Masterton, con cara de alivio por tener una excusa para marcharse, se fue hacia la puerta y la abrió. Se oyó un murmullo de voces excitadas y curiosas. Louis percibió también el aullido de la sirena de la policía. Ya venían los de seguridad. Louis sintió un leve y mezquino alivio.
El moribundo hacía una especie de gorgoteo. Estaba tratando de hablar. Louis oía sílabas —cuando menos, fonemas— pero las palabras eran ininteligibles.
Louis se inclinó y dijo:
—Todo va bien, chico. —Al decirlo se acordó de Ellie y de Rachel y sintió un espasmo en el estómago. Se puso una mano en la boca para ahogar la náusea.
—Caaa —dijo el muchacho—. Gaaaaaa…
Louis miró en derredor y vio que se había quedado solo con el moribundo. Oía a lo lejos la voz de Joan Charlton que decía a las aspirantes que la camilla dura estaba en el armario de la sala Dos. Louis tenía sus dudas de que ellas supieran cuál era la sala Dos. Al fin y al cabo, era su primer día de prácticas. Y vaya día. No olvidarían fácilmente su primer contacto con el mundo de la medicina. En la moqueta verde había un círculo marrón oscuro que se ensanchaba por momentos en torno a la destrozada cabeza del herido. Menos mal que había dejado de fluir el líquido intercraneal.
—En Pet Sematary —dijo el joven con una voz que era como un graznido… y sonreía. Era una sonrisa muy parecida a la mueca grotesca e histérica de la aspirante que había corrido las cortinas.
Louis le miró fijamente, resistiéndose a dar crédito a sus oídos. Luego pensó que había tenido una alucinación auditiva. «Habrá hecho más ruidos con la garganta y mi imaginación les ha dado coherencia con las impresiones del subconsciente». Pero no era eso, y así tuvo que reconocerlo instantes después. Sintió un vértigo de terror y se le erizó el vello. Era como si la piel de los brazos y del vientre se deslizara arriba y abajo, en olas… Pero aun así se negaba a aceptarlo. Sí, los labios ensangrentados del herido se habían movido y los oídos de Louis captaron unas sílabas, pero eso sólo significaba que la alucinación fue visual además de auditiva.
—¿Qué dices? —susurró Louis.
Y esta vez, con la misma claridad que una cotorra o un cuervo con la lengua partida, las palabras sonaron, inconfundibles: «No es un cementerio de verdad». Los ojos tenían la mirada extraviada y derrames de sangre; la boca se abría en una gran sonrisa de carpa muerta.
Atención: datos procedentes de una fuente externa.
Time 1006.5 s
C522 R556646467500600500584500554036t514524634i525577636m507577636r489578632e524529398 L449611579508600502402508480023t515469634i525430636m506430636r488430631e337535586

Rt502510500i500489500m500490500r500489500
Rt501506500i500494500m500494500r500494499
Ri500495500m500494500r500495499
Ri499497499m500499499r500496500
El horror traspasó el cuerpo de Louis atenazándole el corazón con unos dedos helados. Él se sentía más y más pequeño, hasta que no pensó más que en salir corriendo para escapar de aquella cabeza parlante, ensangrentada y rota, que yacía en el suelo de la sala de espera de la enfermería. Él no era hombre de profundos principios religiosos, ni se sentía atraído por supersticiones ni ocultismos. No estaba preparado para aquello, fuese lo que fuese.
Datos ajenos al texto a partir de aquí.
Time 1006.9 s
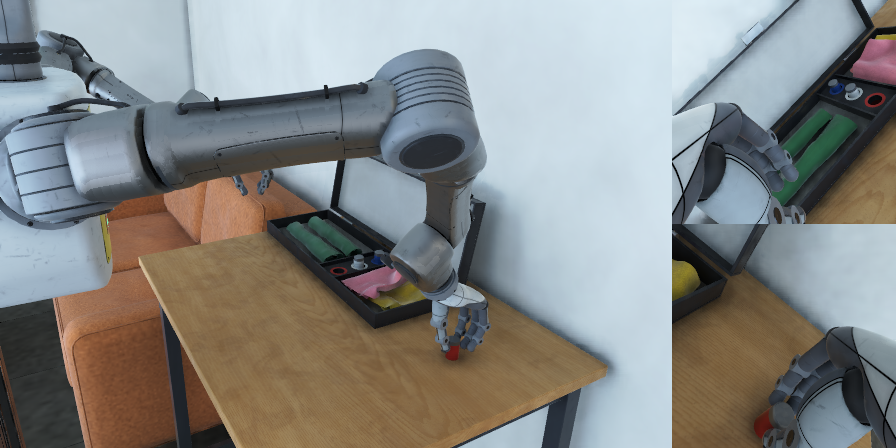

Sobreponiéndose con todas sus fuerzas al impulso de echar a correr, se obligó a inclinarse más aún hacia el herido.
—¿Qué has dicho? —preguntó.
Aquella sonrisa. Qué espanto.
—El fondo del corazón humano es aún más árido, Louis —susurró el muchacho—. El hombre siembra sólo aquello que puede. Y lo cuida.
«Louis —pensó él, sin oír nada más después de su nombre—. ¡Oh, Dios mío, sabe cómo me llamo!».
—¿Quién eres? —preguntó Louis con voz temblona—. ¿Quién eres?
—Indio trae pescado.
—¿Cómo sabes mi…?
—Apártate de nosotros. Sabemos…
—¿Vosotros?
—«Caa» —hizo el muchacho, y ahora a Louis le pareció que el aliento le olía a muerte; lesiones internas, arritmia, fallo, ruina.
—¿Qué? —De buena gana le hubiera sacudido por un hombro.
El muchacho de los «shorts» rojos se estremeció de pies a cabeza. De pronto, pareció quedar congelado, con todos los músculos en tensión. Durante un momento, sus ojos miraron a Louis sin aquella expresión ausente. Entonces se relajó bruscamente. Olía muy mal. Louis pensó que iba a volver a hablar, que tenía que volver a hablar. Pero los ojos volvieron a perderse en el vacío, vidriosos… El hombre había muerto.
Louis se sentó sobre sus talones, con toda la ropa pegada al cuerpo. Estaba empapado en sudor. Se le nubló la vista y las imágenes empezaron a ladearse. Al darse cuenta de lo que le ocurría, se volvió, se puso la cabeza entre las rodillas y se oprimió las encías con las uñas del pulgar y del índice hasta hacerlas sangrar.
Al cabo de un momento, el entorno volvió a despejarse.